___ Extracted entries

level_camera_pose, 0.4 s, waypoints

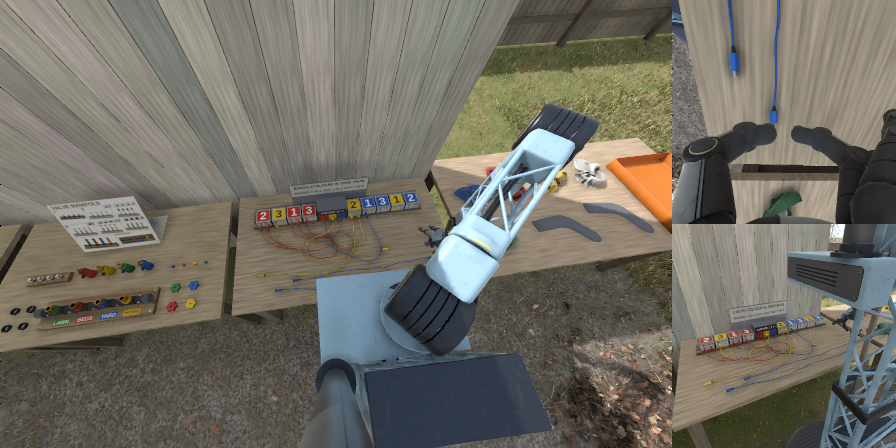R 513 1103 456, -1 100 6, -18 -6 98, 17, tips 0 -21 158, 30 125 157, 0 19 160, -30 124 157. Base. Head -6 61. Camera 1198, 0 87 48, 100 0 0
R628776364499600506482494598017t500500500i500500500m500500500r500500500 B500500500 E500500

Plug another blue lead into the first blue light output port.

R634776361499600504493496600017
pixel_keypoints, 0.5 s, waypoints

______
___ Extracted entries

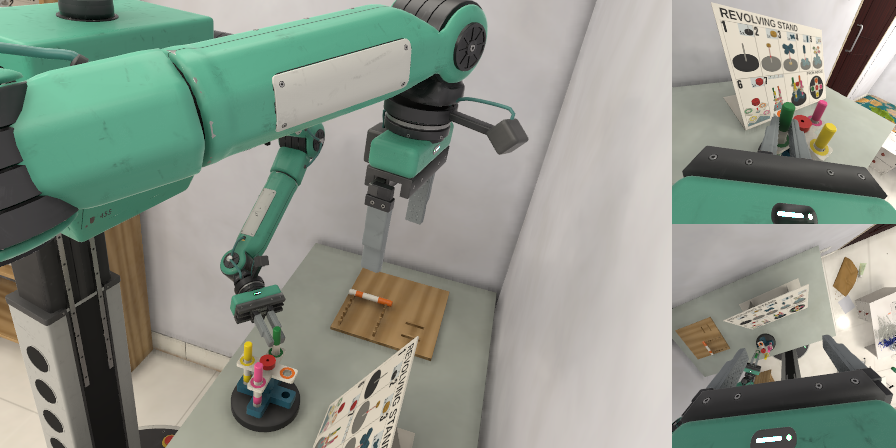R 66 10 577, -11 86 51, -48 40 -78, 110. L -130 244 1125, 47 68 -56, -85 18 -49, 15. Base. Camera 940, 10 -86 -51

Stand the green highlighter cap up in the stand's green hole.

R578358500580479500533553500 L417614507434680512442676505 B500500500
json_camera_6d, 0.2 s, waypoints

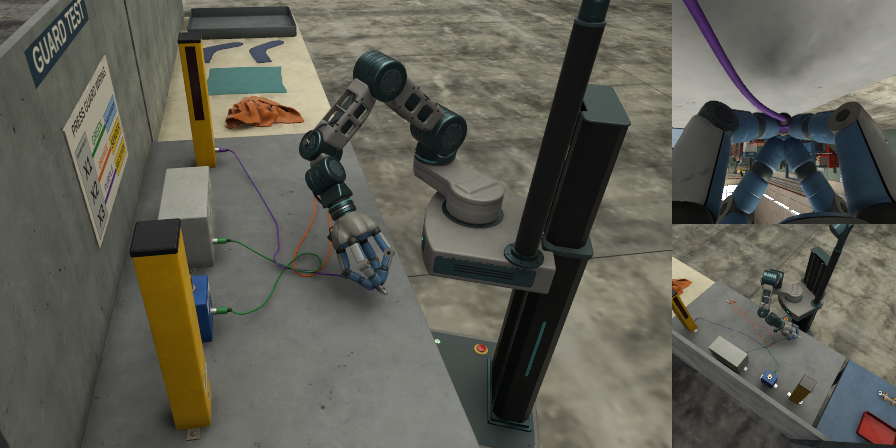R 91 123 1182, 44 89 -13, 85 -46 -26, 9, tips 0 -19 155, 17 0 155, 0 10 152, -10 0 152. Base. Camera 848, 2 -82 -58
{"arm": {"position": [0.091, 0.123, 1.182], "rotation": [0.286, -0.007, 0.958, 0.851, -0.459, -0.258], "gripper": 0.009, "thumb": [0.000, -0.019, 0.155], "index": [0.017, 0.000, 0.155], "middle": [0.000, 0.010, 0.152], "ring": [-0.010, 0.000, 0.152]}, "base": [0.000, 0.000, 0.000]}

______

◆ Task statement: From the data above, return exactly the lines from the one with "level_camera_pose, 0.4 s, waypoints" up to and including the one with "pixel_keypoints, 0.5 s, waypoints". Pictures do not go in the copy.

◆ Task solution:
level_camera_pose, 0.4 s, waypoints

R 513 1103 456, -1 100 6, -18 -6 98, 17, tips 0 -21 158, 30 125 157, 0 19 160, -30 124 157. Base. Head -6 61. Camera 1198, 0 87 48, 100 0 0
R628776364499600506482494598017t500500500i500500500m500500500r500500500 B500500500 E500500

Plug another blue lead into the first blue light output port.

R634776361499600504493496600017
pixel_keypoints, 0.5 s, waypoints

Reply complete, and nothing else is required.